While monthly average PM2.5 concentrations were high in many locations during January 2013, the core event and damages were particularly acute in Beijing (e.g., Ferreri et al., 2018; Gao et al., 2015; Sun et al., 2014). During the period of peak PM2.5 concentrations (10–15 January), modeled PM2.5 across Beijing exhibits a strong north-south gradient, ranging from ~50 μg m−3 in the north to over 300 μg m−3 in the south (Figure 2b). Observations at the US Embassy recorded concentrations that ranged from 56–886 μg m−3, while our model simulates concentrations of 69–539 μg m−3 over the Embassy and misses the peak day magnitude (Figure 2d). Across all Beijing grid cells, simulated concentrations range from 5–875 μg m−3 (Figure 2d). During the most severe days of the episode (10–15 January, Figures 2c and 2d), we estimate 122 premature deaths from exposure to PM2.5 and NO2 in Beijing, whereas for the month, we calculate a total of 486 premature deaths, with a total economic impact of over 132M US$ summed across seven health endpoints (Table S1).
3.2. Co-Benefits of e-HDV and e-LDV Adoption
We scrutinize the benefits and tradeoffs of EV policy and implementation decisions on the mitigation of extreme pollution events using metrics that capture emission rates, public health impacts, and/or economic costs (Figure 3 and Table S2).
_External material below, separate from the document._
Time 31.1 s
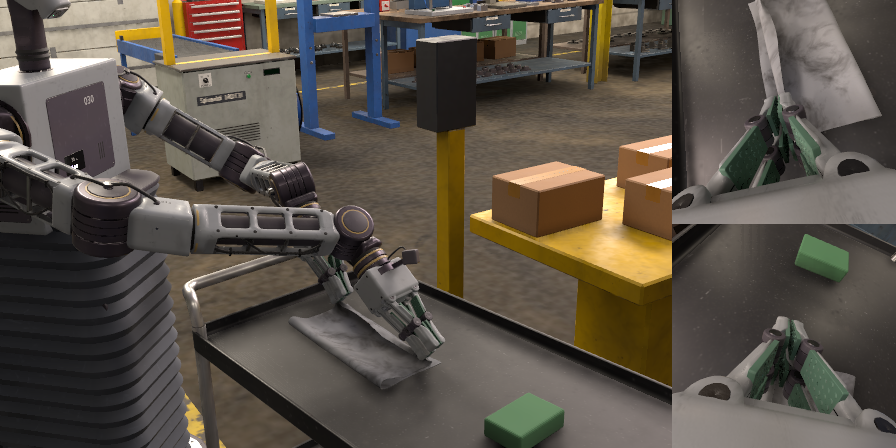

Compared to BASE, a 40% conversion to e-HDVs (1.5M vehicles; Figure 1a) powered by 2015 electricity generation emissions rates (HDV_2015, Table 1) would have avoided 562 (95% CI: 410, 723) premature mortalities in China for the month, following an average PM2.5 reduction over China of 0.85 ± 0.82 μg m−3 and NO2 reduction of 0.58 ± 0.13 parts per billion (ppb) (Figure 4). However, such a transition would increase CO2 emissions by 2.6 Mt Jan−1 (i.e., a CO2-tradeoff). The combined monetary impacts of a CO2 increase (valued at $47 per ton CO2 (Liang et al., 2019), a loss of 121M US$) with those of seven health endpoints (a savings of 208M US$) largely offset one another such that e-HDV adoption yields a total savings of 87M US$ for the month (Figure 3b).
We compare the co-benefits of e-HDV adoption with a scenario that uses the total electricity demand required for 40% e-HDV adoption to instead electrify a fleet of LDVs (LDV_2015). Because of their substantially smaller per-kilometer electricity requirement, significantly more LDVs are electrified (39.2M; Figure 1b), though coincidently, this is also ~40% of the existing LDV fleet. Air quality improvements for e-LDV adoption are less than for e-HDVs since HDVs contribute more to the on-road emission fraction of both NOx and primary PM2.5. e-LDV adoption avoids 145 (95% CI: 38, 333) premature deaths due to a China-averaged PM2.5 (NO2) reduction of 0.16 ± 0.27 μg m−3 (0.02 ± 0.05 ppb). The adoption of e-LDVs avoids ~25% of the number of deaths as e-HDVs, however, e-LDVs dramatically reduce CO2 emissions (2.2 Mt Jan−1) such that the combined economic impacts of CO2 reductions and human health impacts yield a total savings of 156M US$ (Figure 3b).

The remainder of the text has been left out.